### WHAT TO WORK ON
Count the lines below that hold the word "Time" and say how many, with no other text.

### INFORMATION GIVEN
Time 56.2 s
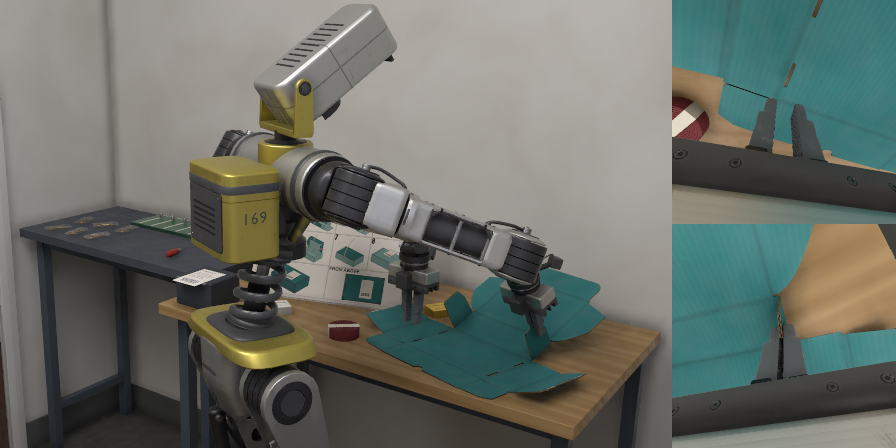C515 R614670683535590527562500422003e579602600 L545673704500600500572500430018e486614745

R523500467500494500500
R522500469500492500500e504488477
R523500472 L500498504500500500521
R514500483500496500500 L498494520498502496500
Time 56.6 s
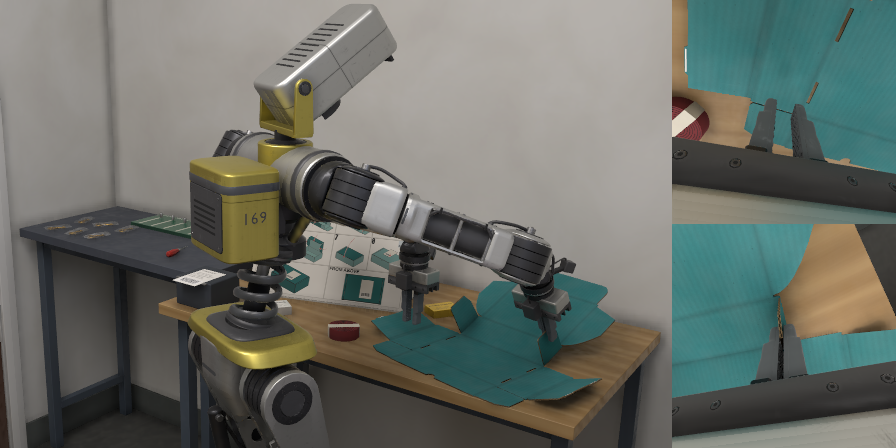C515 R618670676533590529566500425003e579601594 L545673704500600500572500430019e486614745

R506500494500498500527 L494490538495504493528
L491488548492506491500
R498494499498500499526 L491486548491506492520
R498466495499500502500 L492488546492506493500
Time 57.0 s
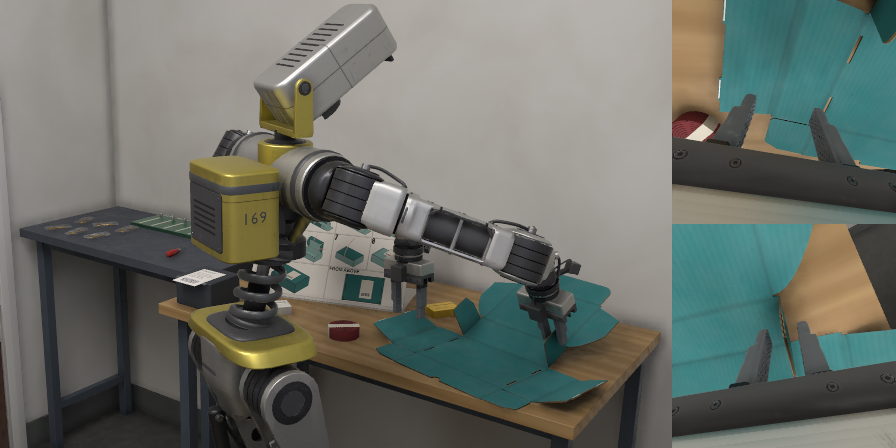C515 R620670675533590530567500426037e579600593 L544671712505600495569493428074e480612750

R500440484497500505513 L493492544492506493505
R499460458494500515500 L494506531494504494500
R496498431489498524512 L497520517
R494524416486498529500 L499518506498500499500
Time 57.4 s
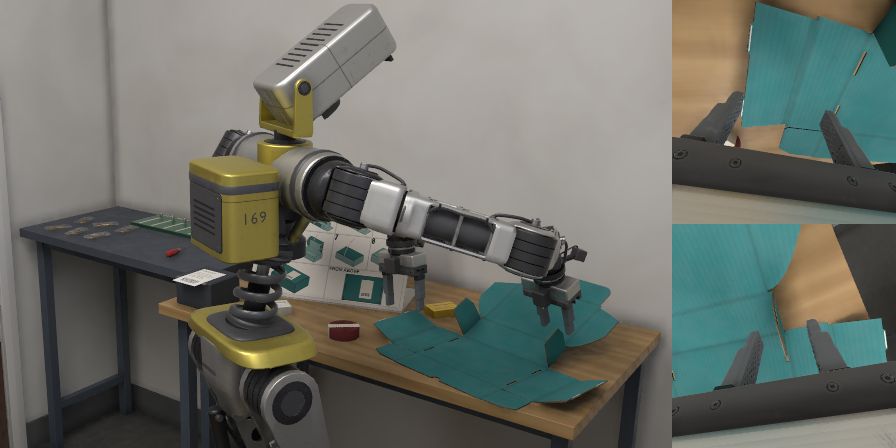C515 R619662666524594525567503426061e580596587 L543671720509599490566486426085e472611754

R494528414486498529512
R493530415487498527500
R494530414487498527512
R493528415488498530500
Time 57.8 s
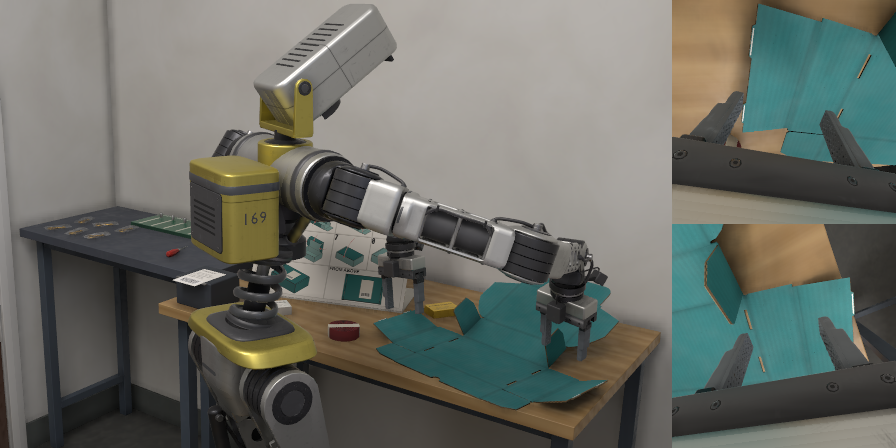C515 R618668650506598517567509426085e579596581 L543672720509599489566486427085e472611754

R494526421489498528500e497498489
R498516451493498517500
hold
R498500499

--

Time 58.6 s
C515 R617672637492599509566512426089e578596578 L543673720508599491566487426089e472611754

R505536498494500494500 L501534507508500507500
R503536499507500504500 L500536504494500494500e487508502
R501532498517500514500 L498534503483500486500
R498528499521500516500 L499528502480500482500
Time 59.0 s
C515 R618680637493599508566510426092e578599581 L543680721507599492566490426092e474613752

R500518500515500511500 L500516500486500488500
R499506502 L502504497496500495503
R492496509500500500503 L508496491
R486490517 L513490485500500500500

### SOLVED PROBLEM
7